- Istimewa
Kurs BCA Hari Ini Melemah, Dolar AS Tembus Rp17.000 di Counter
Jakarta, tvOnenews.com — Kurs BCA hari ini menjadi sorotan pelaku pasar dan nasabah seiring melemahnya nilai tukar rupiah terhadap dolar Amerika Serikat (AS). Berdasarkan data transaksi valas terbaru, rupiah tercatat bergerak di area Rp16.800-an per dolar AS, membuat kurs BCA dolar ikut menyesuaikan di berbagai kanal transaksi, mulai dari e-rate, TT counter, hingga bank notes.
Data kurs tengah Bank Indonesia pada Senin (9/2) menunjukkan nilai tukar rupiah berada di level Rp16.887 per dolar AS. Posisi ini melemah dibandingkan akhir pekan lalu di Rp16.826 per dolar AS. Pelemahan rupiah tersebut tercermin langsung pada kurs beli BCA dan kurs jual BCA di berbagai layanan perbankan.
Kurs BCA Hari Ini (9 Februari 2026)
Berikut rincian kurs BCA hari ini berdasarkan jenis transaksi:
-
e-Rate BCA
-
Kurs jual: Rp16.880 per dolar AS
-
Kurs beli: Rp16.860 per dolar AS
-
Update: 10.17 WIB
-
-
TT Counter BCA
-
Kurs jual: Rp17.005 per dolar AS
-
Kurs beli: Rp16.705 per dolar AS
-
Update: 08.04 WIB
-
-
Bank Notes BCA
-
Kurs jual: Rp17.005 per dolar AS
-
Kurs beli: Rp16.705 per dolar AS
-
Update: 08.06 WIB
-
Data tersebut menunjukkan bahwa kurs dollar BCA di layanan counter dan bank notes telah menembus level Rp17.000 per dolar AS, sementara kurs BCA e-rate relatif lebih kompetitif dan berada di bawah level tersebut. Kondisi ini membuat banyak nasabah lebih memilih transaksi digital karena selisih kurs yang lebih tipis.
Kurs BCA Ikuti Pelemahan Rupiah
Pelemahan rupiah hari ini turut mendorong pergerakan kurs BCA ke level yang lebih tinggi dibandingkan pekan lalu.
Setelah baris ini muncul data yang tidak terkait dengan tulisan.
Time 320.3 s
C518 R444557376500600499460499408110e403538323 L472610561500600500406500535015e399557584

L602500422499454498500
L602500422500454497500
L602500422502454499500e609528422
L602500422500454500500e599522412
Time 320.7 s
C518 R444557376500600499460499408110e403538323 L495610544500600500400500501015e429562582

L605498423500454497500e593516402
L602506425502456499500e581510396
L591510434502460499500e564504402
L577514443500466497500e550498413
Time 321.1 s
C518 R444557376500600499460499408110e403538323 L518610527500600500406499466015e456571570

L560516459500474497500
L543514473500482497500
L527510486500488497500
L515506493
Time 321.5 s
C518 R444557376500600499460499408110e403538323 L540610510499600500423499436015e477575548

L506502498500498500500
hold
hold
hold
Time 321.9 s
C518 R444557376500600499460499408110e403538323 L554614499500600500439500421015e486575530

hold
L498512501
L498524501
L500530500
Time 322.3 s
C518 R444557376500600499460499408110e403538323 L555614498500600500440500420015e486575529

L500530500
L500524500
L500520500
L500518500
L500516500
Jika dibandingkan dengan akhir pekan, kurs jual BCA mengalami kenaikan puluhan poin, mencerminkan tekanan terhadap rupiah di pasar valas domestik.
Penguatan dolar AS di pasar global dan kehati-hatian investor terhadap aset berisiko menjadi salah satu faktor yang mempengaruhi pergerakan nilai tukar. Kondisi tersebut langsung tercermin pada nilai tukar BCA, baik di transaksi tunai maupun non-tunai.
Perbandingan Kurs BCA dengan Bank Lain
Dalam pemantauan kurs jual beli di delapan bank besar nasional, kurs jual BCA berada di kisaran Rp16.880 hingga Rp17.005 per dolar AS, tergantung jenis transaksi. Angka ini masih berada di tengah rentang pergerakan bank-bank besar lainnya, yang mencatat kurs jual antara Rp16.870 hingga Rp17.020 per dolar AS.
Untuk kurs beli, kurs beli BCA tercatat di rentang Rp16.705 hingga Rp16.860 per dolar AS. Nilai tersebut juga relatif kompetitif dibandingkan bank lain, meski masih dipengaruhi oleh jenis layanan yang digunakan nasabah.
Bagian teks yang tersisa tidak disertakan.